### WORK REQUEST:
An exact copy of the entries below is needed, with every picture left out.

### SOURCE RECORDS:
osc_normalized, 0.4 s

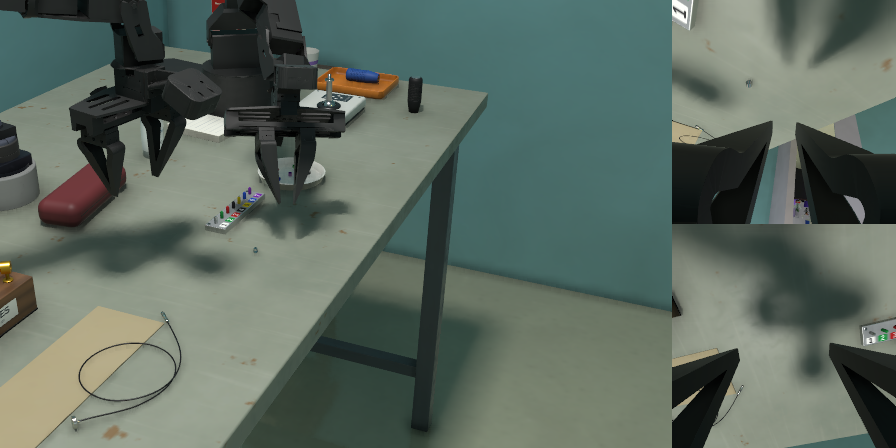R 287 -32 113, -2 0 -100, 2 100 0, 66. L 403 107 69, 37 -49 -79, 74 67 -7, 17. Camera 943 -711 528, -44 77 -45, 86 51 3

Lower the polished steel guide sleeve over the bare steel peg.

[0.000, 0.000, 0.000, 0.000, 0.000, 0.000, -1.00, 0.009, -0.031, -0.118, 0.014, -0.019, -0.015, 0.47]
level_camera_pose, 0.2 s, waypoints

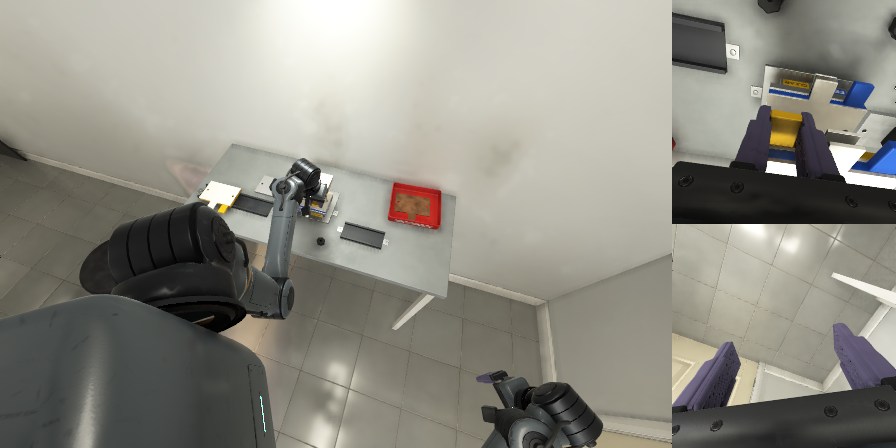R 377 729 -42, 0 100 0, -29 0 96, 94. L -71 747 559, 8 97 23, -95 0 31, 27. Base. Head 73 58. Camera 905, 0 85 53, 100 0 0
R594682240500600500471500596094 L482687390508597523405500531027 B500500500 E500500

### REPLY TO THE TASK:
osc_normalized, 0.4 s

R 287 -32 113, -2 0 -100, 2 100 0, 66. L 403 107 69, 37 -49 -79, 74 67 -7, 17. Camera 943 -711 528, -44 77 -45, 86 51 3

Lower the polished steel guide sleeve over the bare steel peg.

[0.000, 0.000, 0.000, 0.000, 0.000, 0.000, -1.00, 0.009, -0.031, -0.118, 0.014, -0.019, -0.015, 0.47]
level_camera_pose, 0.2 s, waypoints

R 377 729 -42, 0 100 0, -29 0 96, 94. L -71 747 559, 8 97 23, -95 0 31, 27. Base. Head 73 58. Camera 905, 0 85 53, 100 0 0
R594682240500600500471500596094 L482687390508597523405500531027 B500500500 E500500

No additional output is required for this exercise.